То, что из расщелин в ущелье выходит дым, онкилоны объясняют так — Маук варит пищу. Отсюда — ритуальные жертвоприношения. Ход рассуждений очень прост: чем больше пищи у Маук, тем теплее должно быть на острове. Ведь даже наступление ночи онкилоны связывают все с той же всеобъемлющей Маук. Считают, что прожорливая Птица проглатывает солнце, и оно, потускневшее, уменьшившееся в размере, просвечивает сквозь ее брюхо в виде луны.
Но почему тогда это птица? Не рыба? Не медведь? Не мамонт? Почему это воплощение зла по мифу приняло облик именно птицы, прежде чем превратиться в скалу, перед которой приносят жертвы?
И, наконец, почему самое первое из ее изображений, известных Горюнову, исполнено так реалистично и так мучительно напоминает ему что-то знакомое, уже виденное?..
…Через плечо Горюнова видно окончание надписи на бивне мамонта:
«…нет, я не ушел отсюда, и жизнь онкилонов стала моей жизнью».
Годы, прошедшие с того дня, когда дрейфующую льдину с Горюновым прибило к острову, были наполнены яростной борьбой с Маук.
Вслед за луком, который смастерил Горюнов, он ввел много других преобразований в жизнь онкилонов. Он помогал им жить, помогал им думать. Теперь гораздо более важным представлялось ему не столько объяснить этот исчезающий мир, сколько, по мере сил, отсрочить его гибель.
И все же с каждым годом труднее и труднее становилось добывать пищу. Зимы стали такими холодными, что некоторые животные, не приспособясь к перемене обстановки, вымирали. Птиц на остров прилетало все меньше.
Можно было бы испробовать земледелие. Это бы дало возможность продержаться еще несколько лет. Но густые леса в котловине были неуязвимы для каменных топоров. А железа, как ни искал Горюнов, на острове не было.
Нет, теперь он не бросил бы онкилонов, даже если бы представилась возможность уйти одному.
Ведь онкилоны безгранично верили в его доброту и могущество.
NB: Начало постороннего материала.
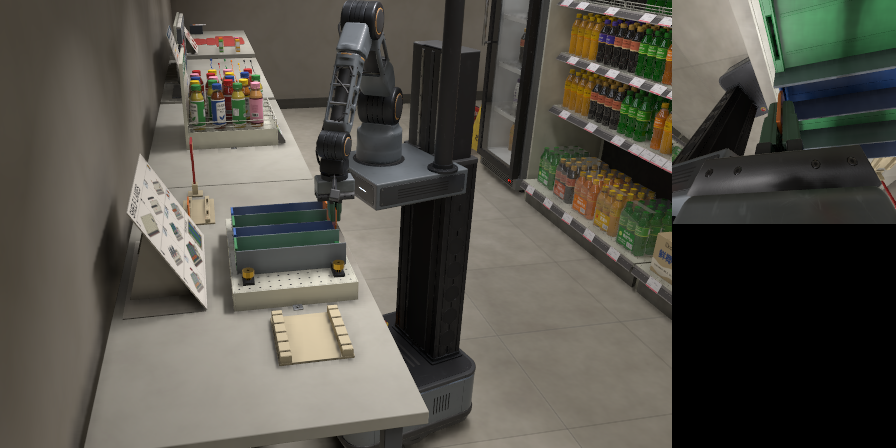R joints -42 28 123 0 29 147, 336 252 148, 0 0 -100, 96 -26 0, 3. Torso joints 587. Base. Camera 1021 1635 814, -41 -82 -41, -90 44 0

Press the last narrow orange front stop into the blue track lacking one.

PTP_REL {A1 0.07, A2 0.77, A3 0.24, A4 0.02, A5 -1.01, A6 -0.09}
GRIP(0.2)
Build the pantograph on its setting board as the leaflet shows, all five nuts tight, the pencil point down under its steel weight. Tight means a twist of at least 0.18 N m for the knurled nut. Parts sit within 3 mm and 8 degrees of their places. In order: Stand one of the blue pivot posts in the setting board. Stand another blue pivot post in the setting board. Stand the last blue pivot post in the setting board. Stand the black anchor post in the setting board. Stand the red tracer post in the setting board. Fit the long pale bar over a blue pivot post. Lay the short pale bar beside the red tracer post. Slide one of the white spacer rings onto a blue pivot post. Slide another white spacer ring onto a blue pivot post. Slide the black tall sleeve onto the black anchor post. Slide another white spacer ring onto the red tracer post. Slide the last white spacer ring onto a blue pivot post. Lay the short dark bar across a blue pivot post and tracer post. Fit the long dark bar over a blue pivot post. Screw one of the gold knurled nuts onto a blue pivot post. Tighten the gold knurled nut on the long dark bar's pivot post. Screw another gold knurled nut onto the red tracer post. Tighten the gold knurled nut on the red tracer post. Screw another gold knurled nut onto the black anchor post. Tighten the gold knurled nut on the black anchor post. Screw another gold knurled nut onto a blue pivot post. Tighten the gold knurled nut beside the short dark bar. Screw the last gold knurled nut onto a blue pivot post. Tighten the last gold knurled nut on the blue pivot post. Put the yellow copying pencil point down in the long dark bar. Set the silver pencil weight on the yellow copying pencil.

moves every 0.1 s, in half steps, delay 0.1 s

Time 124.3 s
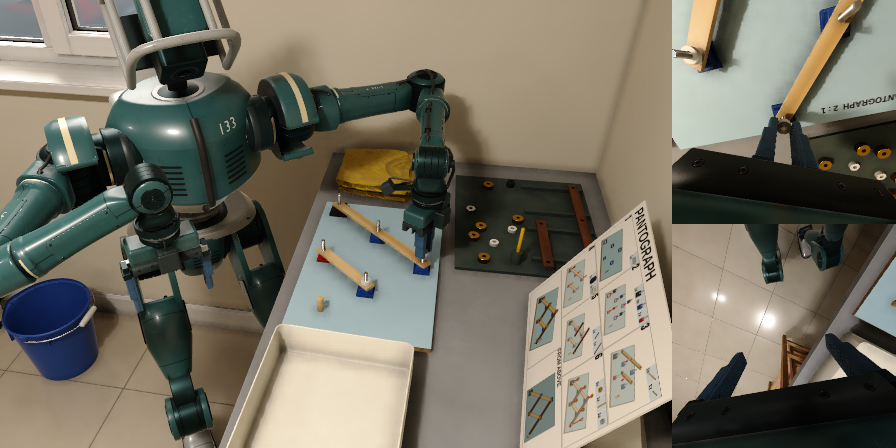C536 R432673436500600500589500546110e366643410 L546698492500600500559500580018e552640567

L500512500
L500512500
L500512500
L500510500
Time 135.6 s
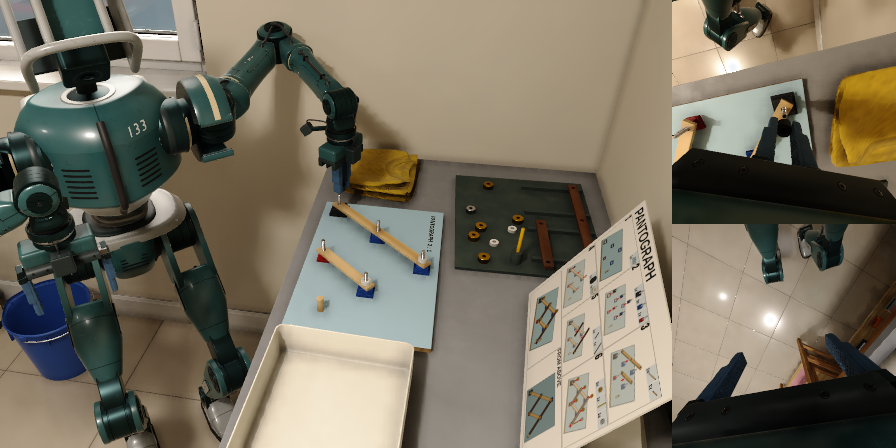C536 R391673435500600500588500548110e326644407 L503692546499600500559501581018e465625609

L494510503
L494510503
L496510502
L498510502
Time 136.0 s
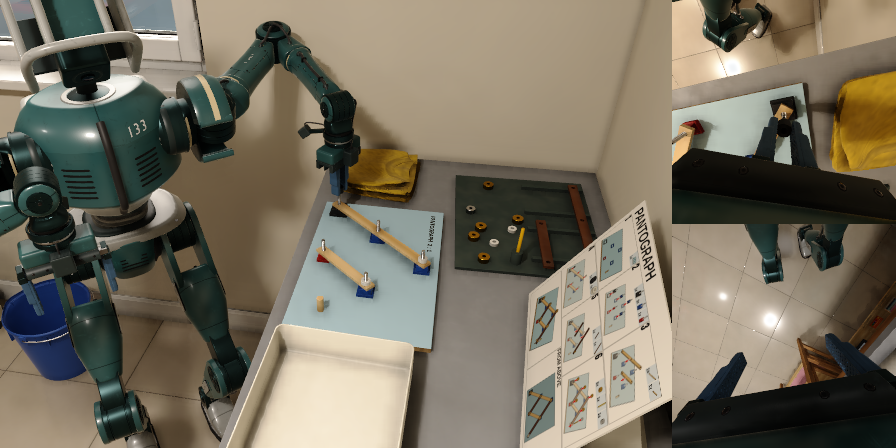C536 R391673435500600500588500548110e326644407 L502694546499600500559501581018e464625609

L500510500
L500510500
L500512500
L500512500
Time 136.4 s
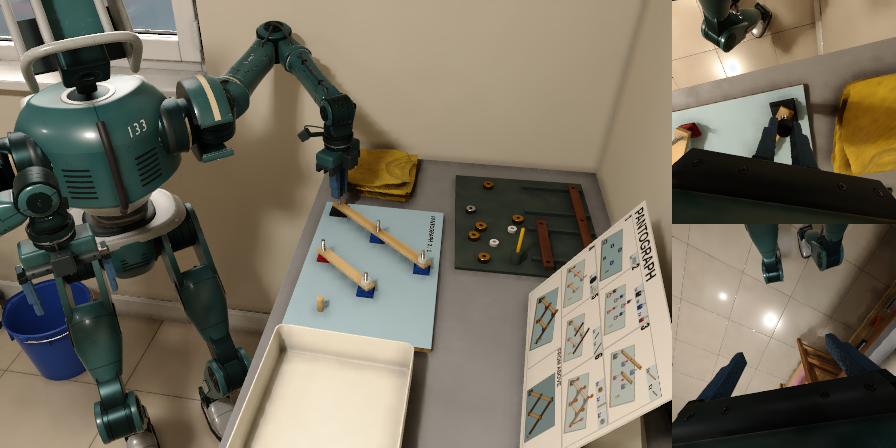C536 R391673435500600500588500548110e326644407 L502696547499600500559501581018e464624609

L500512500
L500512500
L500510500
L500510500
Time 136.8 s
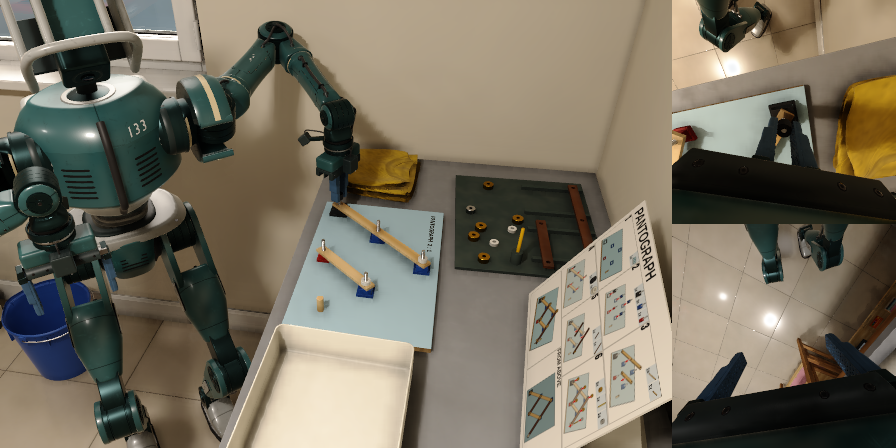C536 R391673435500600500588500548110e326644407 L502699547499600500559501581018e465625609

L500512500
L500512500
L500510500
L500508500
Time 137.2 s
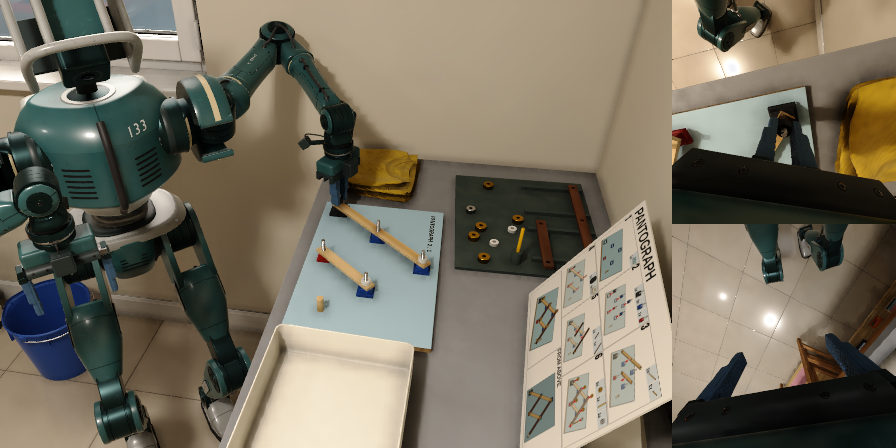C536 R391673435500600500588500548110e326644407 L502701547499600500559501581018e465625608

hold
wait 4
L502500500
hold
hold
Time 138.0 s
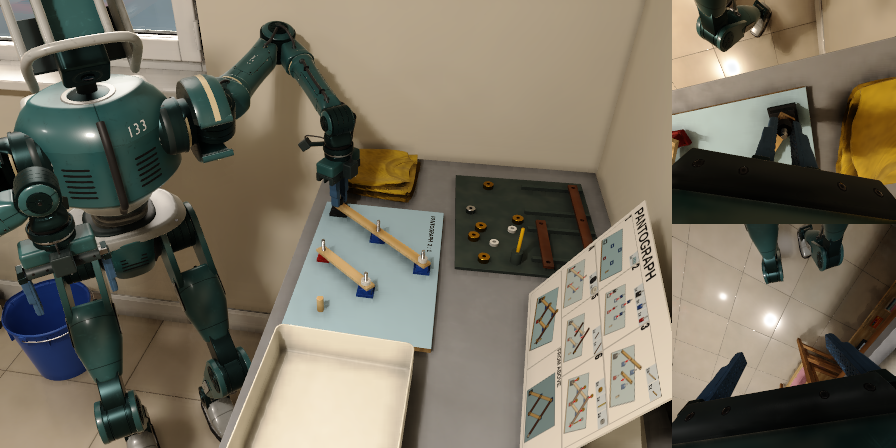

По существу, они были детьми и доверяли ему, как дети доверяют взрослому.
Мог ли он теперь отступиться от них, оставить на произвол судьбы? Мог ли отказаться от единоборства с Маук?..
Глава восьмая
ЗАВЕЩАНИЕ ГОРЮНОВА
Группа зевак сидит на корточках перед входом в пещеру. С напряженным любопытством они смотрят на вход, задернутый меховой шкурой.
Рау вытягивает шею, поднимается на цыпочки, пробует заглянуть внутрь, колеблется. Каждый раз, когда он делает движение к пещере, оттуда вылетают осколки камня, и он поспешно отскакивает.
Онкилоны возбужденно переговариваются:
— Что делал Горюн?
— Ходил по горам, собирал камни.
— Новое колдовство?
Нерхо, стоящий среди зевак, пожимает плечами. Несмотря на то, что он признанный друг Горюна, Нерхо так же мало осведомлен, как и все, и очень обижен этим.